The idea that we can arm and shoot our way to safety and security is absurd. It turns the entire notion of civil society on its head, making it at best a case where we’re perpetually on the verge of the-war-of-all-against-all. It goes beyond reasonable self-interest to a hyper-individualism that lashes out furiously against any perceived slight. Toss in religion, culture of honor, refusal to compromise in the name of civility, tolerate diversity, etc. … then add guns as easily obtainable as toys … and you get yesterday, where the violence in San Bernardino was the worst, but not the only mass shooting.
And then there will be the inevitably demagoguery from the usual suspects, who’ll insist this can all be taken care of by a war, or a wall, or by “bombing the shit out” of whoever … once they’re voted into office. Because that’s obviously worked out so well over the last decade and a half…
We’ve now got a generation of young adults for whom war overseas and mass shootings at home is…normal.
Damn.
“An armed society is a polite society?”
Those who wish to live by that motto are invited to move to the Libertarian Paradise of Somalia (lots of guns! no regulation! no taxes!). We’ll even kick in for (one way) airfare.
To your point–it was just last week that a guy went into a Waffle House in Biloxi, MS, apparently lit up a cigarette and was told the establishment was non-smoking. After a brief argument with the waitress, he pulled out a handgun and shot her in the head, killing her.
That, seemingly, is the “freedom” that the NRA is selling–no one tells you what to do when you’ve got the firepower necessary to back them down. Their model is some Hollywood version of the Old West, and they sell it with vigor (recall that it was an old flintlock that Charlton Heston brandished at one NRA national convention while repeating that absurd dictum about “cold dead hands” which always seems to get the crowd on its feet cheering, but, in fact, in civilized society, looks a lot more like a cultish death wish). And yet, the weapons of today are inspired by the modern military and are of considerable destructive power.
The NRA has been very successful at getting the public, legislators and judges to accept their truncated version of the 2nd Amendment, and no small amount of money has greased the skids, money that the gun control crowd just doesn’t have and therefore can’t compete for the attention of legislators. The 2nd Amendment, though, still exists as written, and regulation of firearms is built into its language, so a legislator’s failure to acknowledge and act on that is effectively a failure of will.
As with so many other arenas of political life today, we’re going to need better legislators to tackle the problem of gun proliferation increasing the incidence of gun violence. And we’re going to need more public opprobrium of and suspicion toward gun nuts. At some point, they are going to have to relearn that the second clause of the 2nd Amendment is dependent upon the first, and that their interests as individuals is not the focus of the 2nd Amendment.

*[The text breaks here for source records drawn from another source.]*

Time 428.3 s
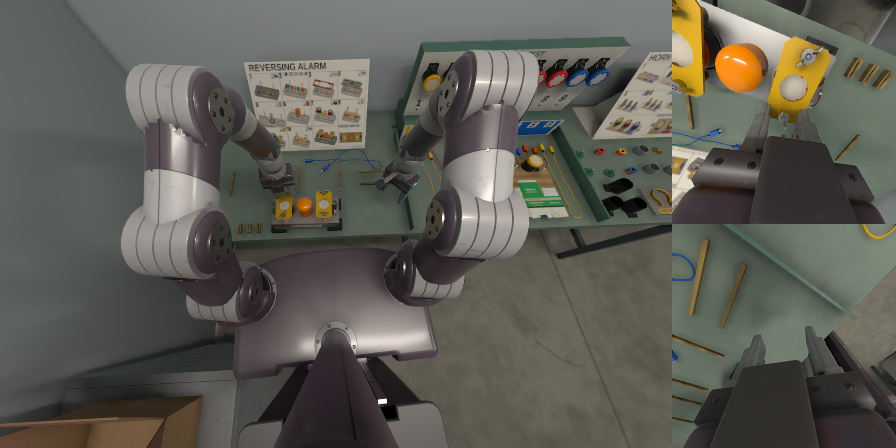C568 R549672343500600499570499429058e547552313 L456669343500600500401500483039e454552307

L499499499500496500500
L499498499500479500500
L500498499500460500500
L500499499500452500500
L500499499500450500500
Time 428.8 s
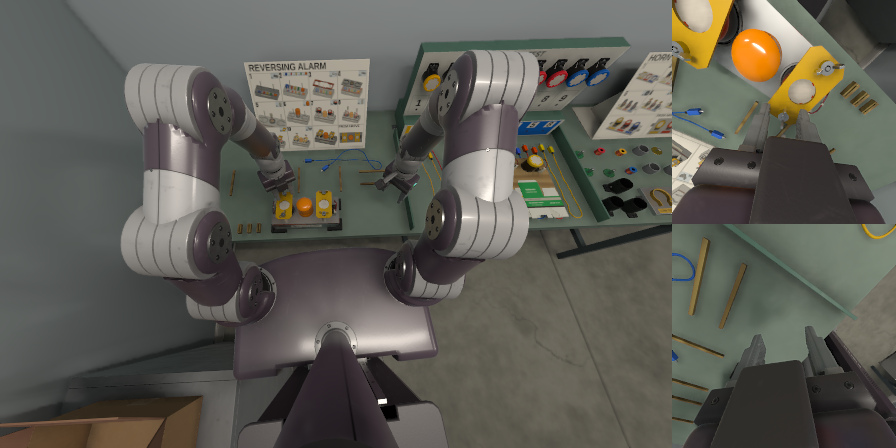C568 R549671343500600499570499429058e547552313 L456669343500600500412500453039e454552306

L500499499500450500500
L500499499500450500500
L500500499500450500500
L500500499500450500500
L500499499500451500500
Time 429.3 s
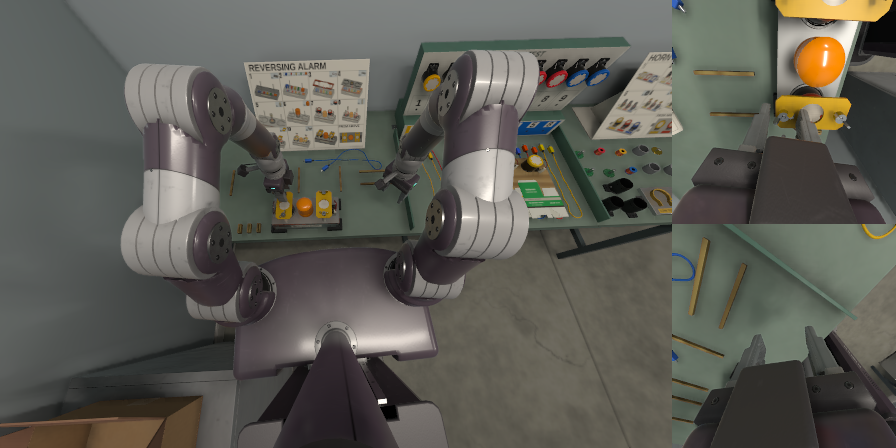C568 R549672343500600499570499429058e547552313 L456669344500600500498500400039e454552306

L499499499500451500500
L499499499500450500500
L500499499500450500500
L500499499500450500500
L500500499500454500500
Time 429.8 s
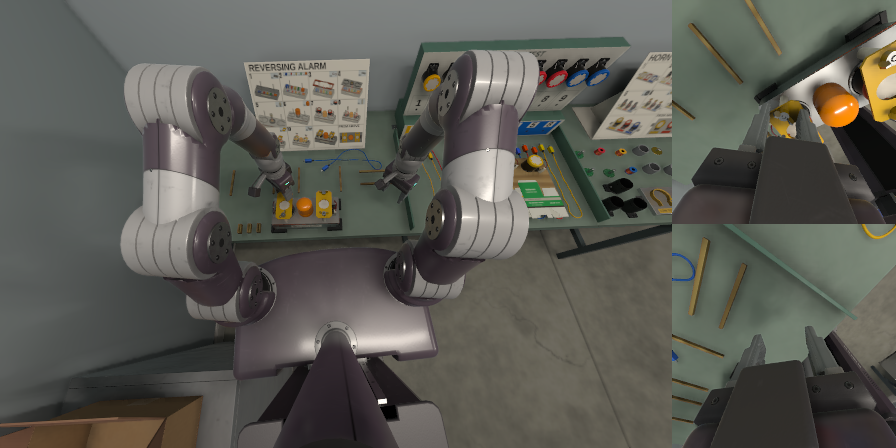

“Their model is some Hollywood version of the Old West” — yep. Which never existed, except in the movies, or in the child-like (if you prefer, childish) imaginations of those who insist their gun is their security…in much the same way a child clings to a favorite toy.
The real world is a much bigger and much more complicated place. But to insist that everyone has to carry around a goddamned firearm, well…it’s like what I said: on the highways, we’re all essentially “armed” in the sense that 2000 pound hunks of metal are more than capable of lethal force…but that sure as hell doesn’t stop people from doing deadly foolish things in them…emphasis on deadly.